Every 6 hours, an automated reconciliation job compares all active agent definitions against the agentRegistry table and classifies each agent:
Current

Registry entry exists and was checked within the last 6 hours. Normal operating state.

Stale

Registry entry exists but has not been reconciled in over 6 hours. Warning notification sent.

Missing

No registry entry found. P0 alert — this agent is unregistered and should not be dispatching.

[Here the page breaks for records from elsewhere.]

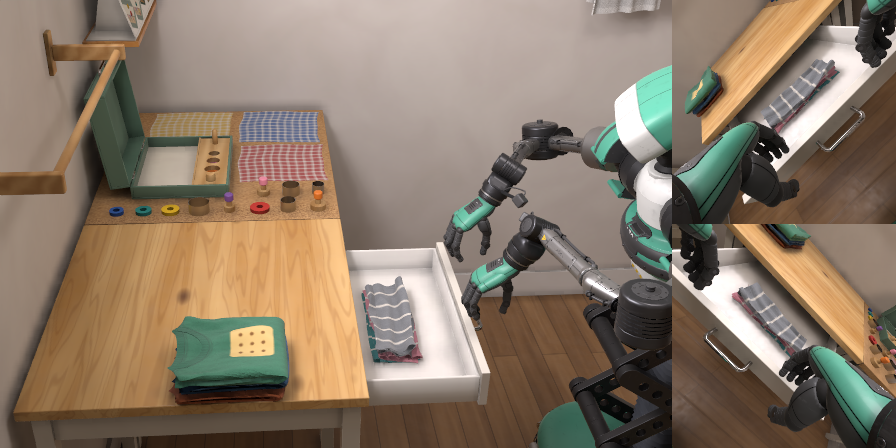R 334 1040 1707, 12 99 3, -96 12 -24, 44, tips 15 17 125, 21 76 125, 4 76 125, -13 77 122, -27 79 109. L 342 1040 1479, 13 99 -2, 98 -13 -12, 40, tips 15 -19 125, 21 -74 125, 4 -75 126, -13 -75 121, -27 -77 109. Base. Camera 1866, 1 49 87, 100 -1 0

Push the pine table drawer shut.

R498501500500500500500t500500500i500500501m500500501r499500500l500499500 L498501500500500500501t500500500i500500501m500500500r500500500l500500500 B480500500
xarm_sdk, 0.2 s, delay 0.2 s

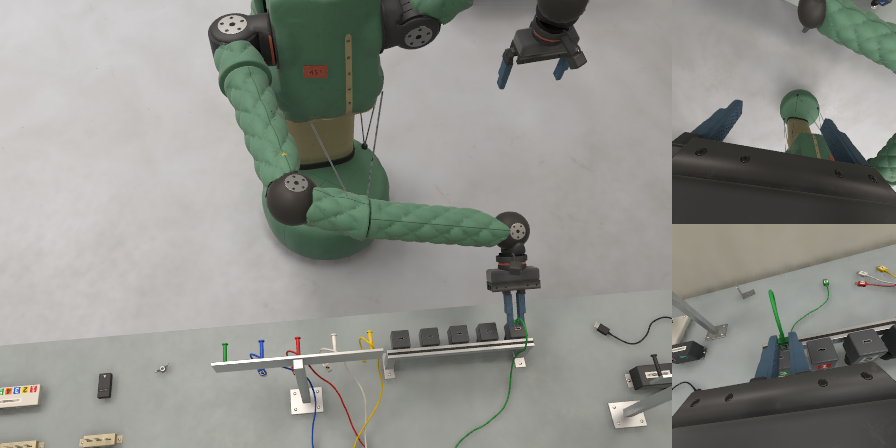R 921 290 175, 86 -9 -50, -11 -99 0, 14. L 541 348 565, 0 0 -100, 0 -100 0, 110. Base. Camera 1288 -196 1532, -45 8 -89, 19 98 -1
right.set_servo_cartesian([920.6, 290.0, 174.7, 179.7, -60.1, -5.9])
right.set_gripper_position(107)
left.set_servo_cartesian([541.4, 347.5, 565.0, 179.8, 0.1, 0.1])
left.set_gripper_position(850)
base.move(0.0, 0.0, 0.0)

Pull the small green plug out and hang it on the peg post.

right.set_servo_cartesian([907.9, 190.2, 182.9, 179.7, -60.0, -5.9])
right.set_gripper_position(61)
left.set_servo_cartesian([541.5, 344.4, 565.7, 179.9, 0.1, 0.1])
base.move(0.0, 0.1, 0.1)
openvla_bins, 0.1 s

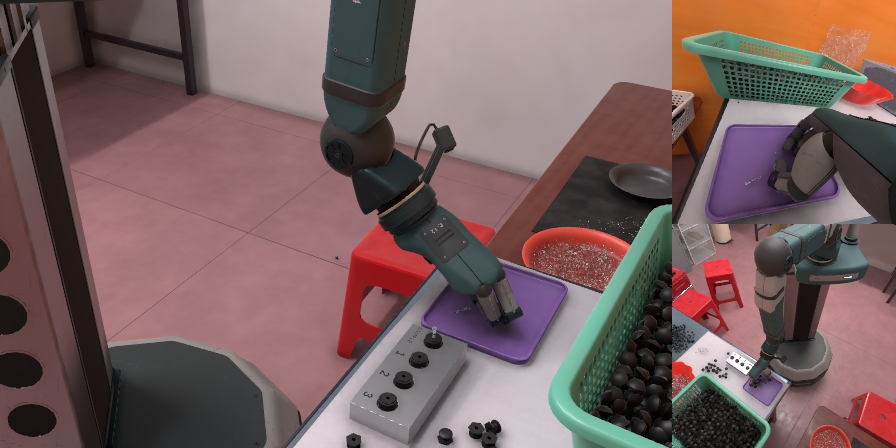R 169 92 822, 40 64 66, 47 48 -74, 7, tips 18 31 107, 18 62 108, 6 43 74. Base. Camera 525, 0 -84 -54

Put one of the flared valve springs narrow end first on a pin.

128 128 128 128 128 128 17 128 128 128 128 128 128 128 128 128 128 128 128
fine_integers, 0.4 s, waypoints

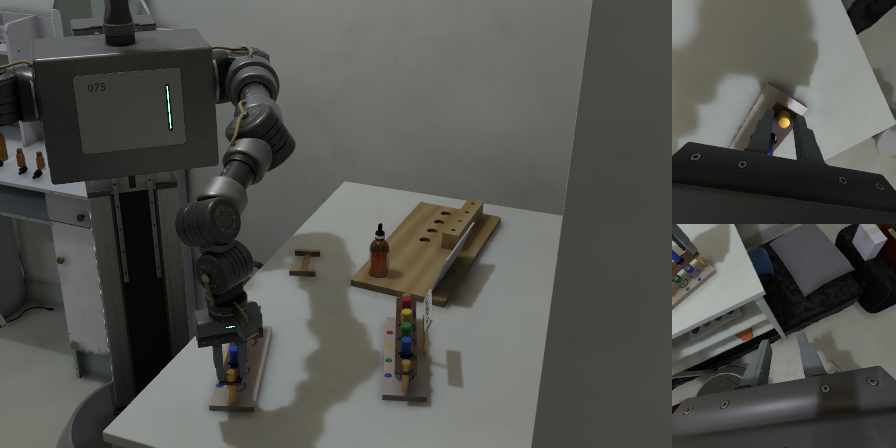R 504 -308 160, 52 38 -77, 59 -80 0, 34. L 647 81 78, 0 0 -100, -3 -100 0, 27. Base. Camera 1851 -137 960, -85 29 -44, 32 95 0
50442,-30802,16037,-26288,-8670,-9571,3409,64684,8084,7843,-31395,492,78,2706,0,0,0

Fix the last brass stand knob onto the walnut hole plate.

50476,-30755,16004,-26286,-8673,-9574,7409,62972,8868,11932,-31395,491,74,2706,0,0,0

StatusRegistry EntryLast ReconciledNotification
currentExistsWithin 6 hoursNone
staleExistsOver 6 hours agoWarning
missingDoes not existN/AP0 Error alert
A missing status is the most serious finding — it indicates an agent definition exists without a corresponding registry entry. This is the “shadow IT” scenario: an agent that was somehow created or activated outside the normal registration flow. Missing agents generate a P0 operator notification requiring immediate investigation.

Automated Crons

Lifecycle management relies on four automated cron jobs that run on fixed schedules:
Cron JobSchedulePurpose
Auto-Sunset Expired POCsEvery 6 hoursFinds POC agents past their pocExpiresAt and transitions them to sunset with status deprecated. Sends operator notification.
POC Day-30 ReminderDaily at 08:00 UTCFinds POC agents that have reached day 30 and sends a reminder to the owning team: promote, extend, or let it sunset at day 60.
Registry ReconciliationEvery 6 hoursCompares active agent definitions against agentRegistry. Flags missing and stale entries with operator notifications.
Convex-Native Agent SyncEvery 24 hoursEnsures all known Convex-native agents have corresponding agentRegistry entries. Prevents registry drift for built-in agents.

POC LIFECYCLE TIMELINE

Day 0

POC intake

Day 30

Reminder sent

Day 60

Auto-sunset (or day 90 if extended)

Promoted

Production (no expiry)

The day-30 reminder uses a 24-hour window (agents between 30 and 31 days old) to avoid re-notifying every day. The auto-sunset cron is idempotent — running it multiple times against the same expired agent produces the same result.